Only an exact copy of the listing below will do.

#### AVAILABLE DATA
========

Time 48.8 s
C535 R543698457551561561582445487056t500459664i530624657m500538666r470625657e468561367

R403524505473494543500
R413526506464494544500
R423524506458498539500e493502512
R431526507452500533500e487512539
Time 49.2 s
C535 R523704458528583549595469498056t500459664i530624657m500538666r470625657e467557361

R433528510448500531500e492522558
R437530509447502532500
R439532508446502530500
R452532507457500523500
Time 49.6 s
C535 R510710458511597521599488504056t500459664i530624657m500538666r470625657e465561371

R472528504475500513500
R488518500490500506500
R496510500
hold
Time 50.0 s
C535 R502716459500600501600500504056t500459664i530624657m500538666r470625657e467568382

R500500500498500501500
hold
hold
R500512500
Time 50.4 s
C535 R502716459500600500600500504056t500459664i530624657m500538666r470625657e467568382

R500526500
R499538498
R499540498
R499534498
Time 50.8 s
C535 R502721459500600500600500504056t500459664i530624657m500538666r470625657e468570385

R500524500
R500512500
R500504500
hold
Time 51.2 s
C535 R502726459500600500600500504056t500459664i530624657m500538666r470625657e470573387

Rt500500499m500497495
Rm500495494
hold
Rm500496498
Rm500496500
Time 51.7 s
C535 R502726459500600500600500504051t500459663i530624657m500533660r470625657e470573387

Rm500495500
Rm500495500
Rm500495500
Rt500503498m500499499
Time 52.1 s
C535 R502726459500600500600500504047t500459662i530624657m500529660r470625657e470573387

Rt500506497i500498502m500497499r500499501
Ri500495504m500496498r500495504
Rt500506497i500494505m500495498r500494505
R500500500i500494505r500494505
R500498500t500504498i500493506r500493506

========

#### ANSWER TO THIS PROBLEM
Time 48.8 s
C535 R543698457551561561582445487056t500459664i530624657m500538666r470625657e468561367

R403524505473494543500
R413526506464494544500
R423524506458498539500e493502512
R431526507452500533500e487512539
Time 49.2 s
C535 R523704458528583549595469498056t500459664i530624657m500538666r470625657e467557361

R433528510448500531500e492522558
R437530509447502532500
R439532508446502530500
R452532507457500523500
Time 49.6 s
C535 R510710458511597521599488504056t500459664i530624657m500538666r470625657e465561371

R472528504475500513500
R488518500490500506500
R496510500
hold
Time 50.0 s
C535 R502716459500600501600500504056t500459664i530624657m500538666r470625657e467568382

R500500500498500501500
hold
hold
R500512500
Time 50.4 s
C535 R502716459500600500600500504056t500459664i530624657m500538666r470625657e467568382

R500526500
R499538498
R499540498
R499534498
Time 50.8 s
C535 R502721459500600500600500504056t500459664i530624657m500538666r470625657e468570385

R500524500
R500512500
R500504500
hold
Time 51.2 s
C535 R502726459500600500600500504056t500459664i530624657m500538666r470625657e470573387

Rt500500499m500497495
Rm500495494
hold
Rm500496498
Rm500496500
Time 51.7 s
C535 R502726459500600500600500504051t500459663i530624657m500533660r470625657e470573387

Rm500495500
Rm500495500
Rm500495500
Rt500503498m500499499
Time 52.1 s
C535 R502726459500600500600500504047t500459662i530624657m500529660r470625657e470573387

Rt500506497i500498502m500497499r500499501
Ri500495504m500496498r500495504
Rt500506497i500494505m500495498r500494505
R500500500i500494505r500494505
R500498500t500504498i500493506r500493506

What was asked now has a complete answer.